- Yarebichna
- Coordinates: 43°18′00″N 27°52′00″E﻿ / ﻿43.3000°N 27.8667°E
- Country: Bulgaria
- Province: Varna Province
- Municipality: Aksakovo
- Time zone: UTC+2 (EET)
- • Summer (DST): UTC+3 (EEST)

= Yarebichna =

Yarebichna is a village in Aksakovo Municipality, in Varna Province, Bulgaria.

Yarebichna is a village in the municipality of Aksakovo, in Varna Province, Bulgaria.
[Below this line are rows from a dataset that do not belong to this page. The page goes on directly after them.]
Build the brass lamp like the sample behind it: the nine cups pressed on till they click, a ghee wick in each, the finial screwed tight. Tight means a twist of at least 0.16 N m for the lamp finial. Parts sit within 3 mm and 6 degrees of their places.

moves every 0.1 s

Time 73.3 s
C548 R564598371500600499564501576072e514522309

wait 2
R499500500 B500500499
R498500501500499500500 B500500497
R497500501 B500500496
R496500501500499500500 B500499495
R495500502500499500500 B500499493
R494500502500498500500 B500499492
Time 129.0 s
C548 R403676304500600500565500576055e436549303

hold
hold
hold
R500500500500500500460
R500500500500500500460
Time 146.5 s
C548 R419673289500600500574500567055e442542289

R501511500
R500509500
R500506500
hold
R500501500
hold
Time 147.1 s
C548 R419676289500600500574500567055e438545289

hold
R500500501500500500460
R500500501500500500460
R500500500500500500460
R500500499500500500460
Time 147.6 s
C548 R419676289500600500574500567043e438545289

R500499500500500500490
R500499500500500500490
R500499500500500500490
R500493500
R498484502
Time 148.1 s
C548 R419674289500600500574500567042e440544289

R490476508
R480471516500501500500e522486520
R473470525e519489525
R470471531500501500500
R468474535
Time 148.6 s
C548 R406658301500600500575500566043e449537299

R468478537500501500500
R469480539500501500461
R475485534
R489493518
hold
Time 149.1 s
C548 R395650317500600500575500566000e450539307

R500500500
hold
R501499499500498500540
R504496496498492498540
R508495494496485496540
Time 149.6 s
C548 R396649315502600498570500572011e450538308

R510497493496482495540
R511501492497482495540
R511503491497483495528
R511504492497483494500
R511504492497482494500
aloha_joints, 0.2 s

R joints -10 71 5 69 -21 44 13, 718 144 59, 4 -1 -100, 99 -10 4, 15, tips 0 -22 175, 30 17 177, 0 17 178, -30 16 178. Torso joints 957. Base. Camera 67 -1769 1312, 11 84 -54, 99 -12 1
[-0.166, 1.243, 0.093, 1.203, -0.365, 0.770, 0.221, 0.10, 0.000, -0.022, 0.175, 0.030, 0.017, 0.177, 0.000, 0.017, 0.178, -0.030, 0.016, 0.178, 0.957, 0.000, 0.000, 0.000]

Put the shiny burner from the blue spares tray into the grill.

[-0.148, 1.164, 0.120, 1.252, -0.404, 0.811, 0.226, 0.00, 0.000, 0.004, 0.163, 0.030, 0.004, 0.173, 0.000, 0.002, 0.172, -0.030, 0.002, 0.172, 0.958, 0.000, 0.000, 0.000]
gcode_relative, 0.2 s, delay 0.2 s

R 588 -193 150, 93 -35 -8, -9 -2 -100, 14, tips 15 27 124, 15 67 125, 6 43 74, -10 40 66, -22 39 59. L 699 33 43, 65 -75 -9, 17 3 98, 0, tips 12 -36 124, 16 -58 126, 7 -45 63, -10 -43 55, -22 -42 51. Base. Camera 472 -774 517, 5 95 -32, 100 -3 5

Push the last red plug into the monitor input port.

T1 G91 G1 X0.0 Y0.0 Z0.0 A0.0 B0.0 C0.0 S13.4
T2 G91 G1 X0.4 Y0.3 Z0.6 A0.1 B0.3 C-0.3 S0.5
It is surrounded by a quiet forest necklace. From sea capital can be reached by asphalt road in Kamenar to Balchik. The distance is 12 km. Can travel in and through Kicevo deviation Municipality. The old name of the village is small Franga. According to local legend, a few centuries these places settled two French brothers. Larger staying in Kamenar. Because of him, that great name of the village Franga. Less - in analogy Yarebichna and started calling him Little Franga. Probably the old names of the two villages are connected with Frangensko plateau.

In 1934, by order of the Government of Kimon Georgiev village was renamed Yarebichna - Spider Mountain peak in Macedonia. On it at the end of May 1918, the Bulgarian army suffered a great defeat by the French-Greek troops during the First World War. 1,712 soldiers were captured. Some time in 1917, the peak is defended by sea Eighth Regiment French manage to conquer it, but after a few days with a surprise attack Primortsi recover their positions.

The village has grown over a century ago. It settled families Lozengrad and Thrace and Malko Tarnovo. They bought land from Turkish farms. Today Yarebichna live more than 300 people, but most are immigrants from Bulgaria. A few years ago the village was consecrated a new Orthodox church "Ascension of Christ". Currently six English families living in Yarebichna. Near the village there are shops for the processing of meat, production of furniture and chicken cuts.